Chiara, having endured countless restorations, recognized the symptoms. Secretly she informed Antonio Calvesi that the Leonardo was nearly finished.

Convincing Gabriel of that fact proved far more difficult, for he was suffering from an uncharacteristic case of nerves and indecision.

Chiara could scarcely blame him.
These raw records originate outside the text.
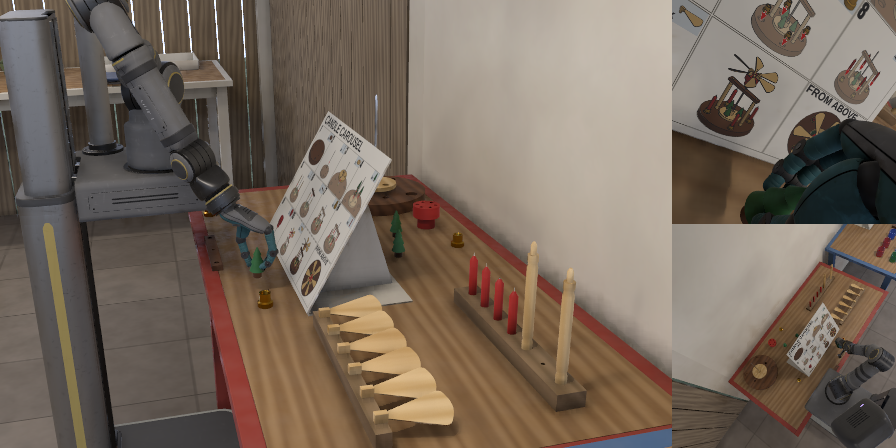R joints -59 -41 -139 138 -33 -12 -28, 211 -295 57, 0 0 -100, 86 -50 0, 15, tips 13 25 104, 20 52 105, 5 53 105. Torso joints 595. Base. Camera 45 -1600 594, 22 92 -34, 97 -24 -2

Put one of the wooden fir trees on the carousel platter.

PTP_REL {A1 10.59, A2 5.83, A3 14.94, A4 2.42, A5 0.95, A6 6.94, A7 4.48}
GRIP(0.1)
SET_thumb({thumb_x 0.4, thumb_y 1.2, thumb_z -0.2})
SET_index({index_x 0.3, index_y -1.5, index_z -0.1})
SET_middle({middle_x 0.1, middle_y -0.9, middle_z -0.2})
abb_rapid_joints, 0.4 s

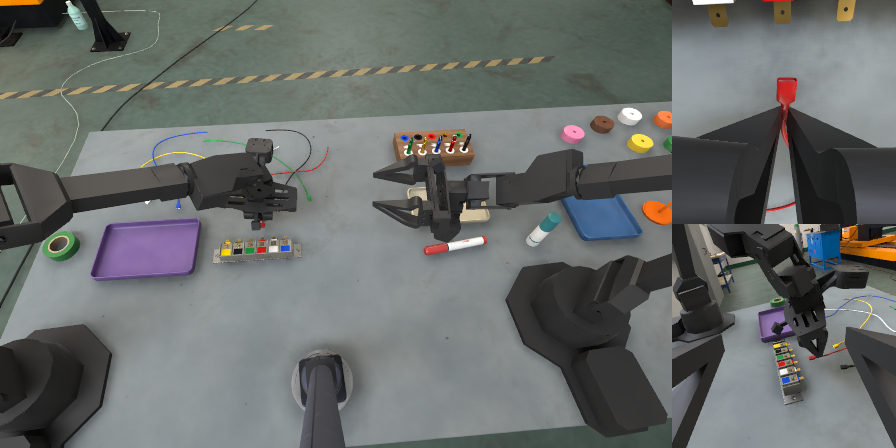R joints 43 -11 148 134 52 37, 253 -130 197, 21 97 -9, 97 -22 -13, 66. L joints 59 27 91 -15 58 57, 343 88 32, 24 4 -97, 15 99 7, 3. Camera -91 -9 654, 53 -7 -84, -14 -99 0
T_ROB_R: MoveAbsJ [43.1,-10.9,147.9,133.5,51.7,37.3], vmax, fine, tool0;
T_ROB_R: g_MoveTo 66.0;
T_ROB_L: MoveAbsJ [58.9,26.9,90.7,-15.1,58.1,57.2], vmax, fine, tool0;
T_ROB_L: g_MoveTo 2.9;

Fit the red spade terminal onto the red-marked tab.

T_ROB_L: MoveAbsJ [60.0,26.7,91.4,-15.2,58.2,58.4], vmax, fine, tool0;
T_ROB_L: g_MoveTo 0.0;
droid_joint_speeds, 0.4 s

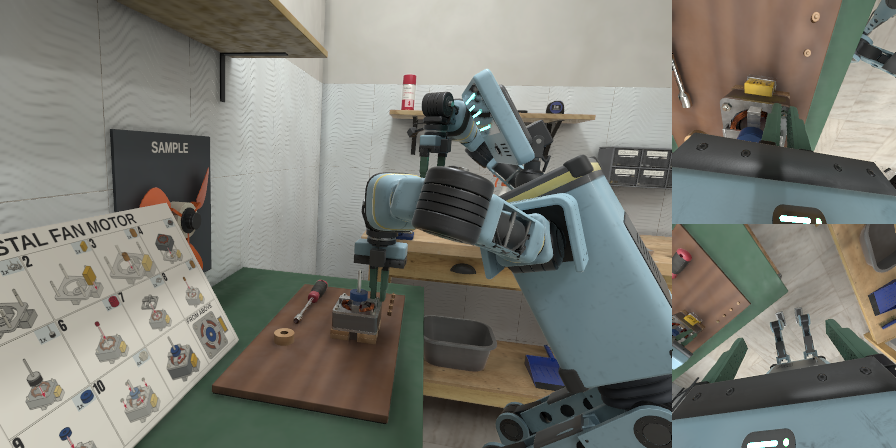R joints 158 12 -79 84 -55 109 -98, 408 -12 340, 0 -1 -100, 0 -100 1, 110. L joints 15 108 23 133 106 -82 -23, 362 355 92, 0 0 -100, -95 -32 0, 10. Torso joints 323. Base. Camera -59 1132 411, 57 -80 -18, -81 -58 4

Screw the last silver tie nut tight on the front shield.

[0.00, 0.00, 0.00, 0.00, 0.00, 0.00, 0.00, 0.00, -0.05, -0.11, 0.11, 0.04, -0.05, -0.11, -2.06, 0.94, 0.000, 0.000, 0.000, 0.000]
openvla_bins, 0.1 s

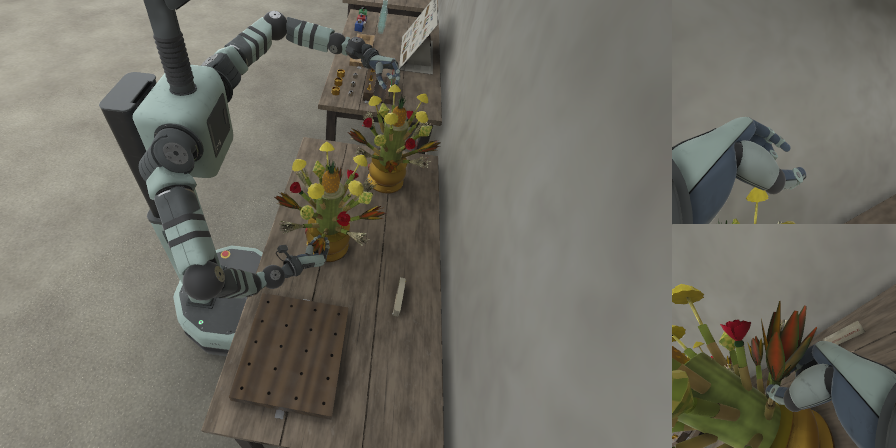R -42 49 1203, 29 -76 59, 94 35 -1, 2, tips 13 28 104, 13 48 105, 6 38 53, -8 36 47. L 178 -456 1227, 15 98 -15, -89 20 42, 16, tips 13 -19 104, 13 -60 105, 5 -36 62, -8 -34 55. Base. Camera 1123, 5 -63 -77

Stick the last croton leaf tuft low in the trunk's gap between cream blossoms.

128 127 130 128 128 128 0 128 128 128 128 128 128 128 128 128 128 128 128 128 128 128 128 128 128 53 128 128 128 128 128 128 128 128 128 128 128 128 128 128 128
The painting on his easel would soon be one of the most famous in the world, and his restoration would come under intense scrutiny.

It was inevitable that not everyone in the conservation and curatorial community would agree with the choices he made.

When Chiara suggested showing the painting to the five Leonardists, he refused.

The five Leonardists, he said, would undoubtedly give him five different opinions.

The only judgment that mattered now was his own.

And so for the rest of April he remained a prisoner of his studio.

Some days he worked for twelve hours without a break, some days he applied only a brushstroke or two, some days he merely sat and stared.

The beautiful young girl from Milan stared back at him over her left shoulder, with her mismatched pupils.

They were, he thought, her most alluring feature.

Each Wednesday afternoon, though, he kept his appointment with his fourteen students.

On the final Wednesday of the month, Dottoressa Saviano asked whether he would be willing to take on an additional student—a young boy of exceptional artistic promise.

Gabriel readily agreed, despite the fact there were only a few weeks remaining in the school year.

He paid the child no inordinate attention during the hourlong session but extolled the astonishing quality of his work while walking him home.

The boy seemed not to hear him. His rebellious twin sister, having broken free of her Carabinieri bodyguard, was leaping in puddles left by an afternoon rain.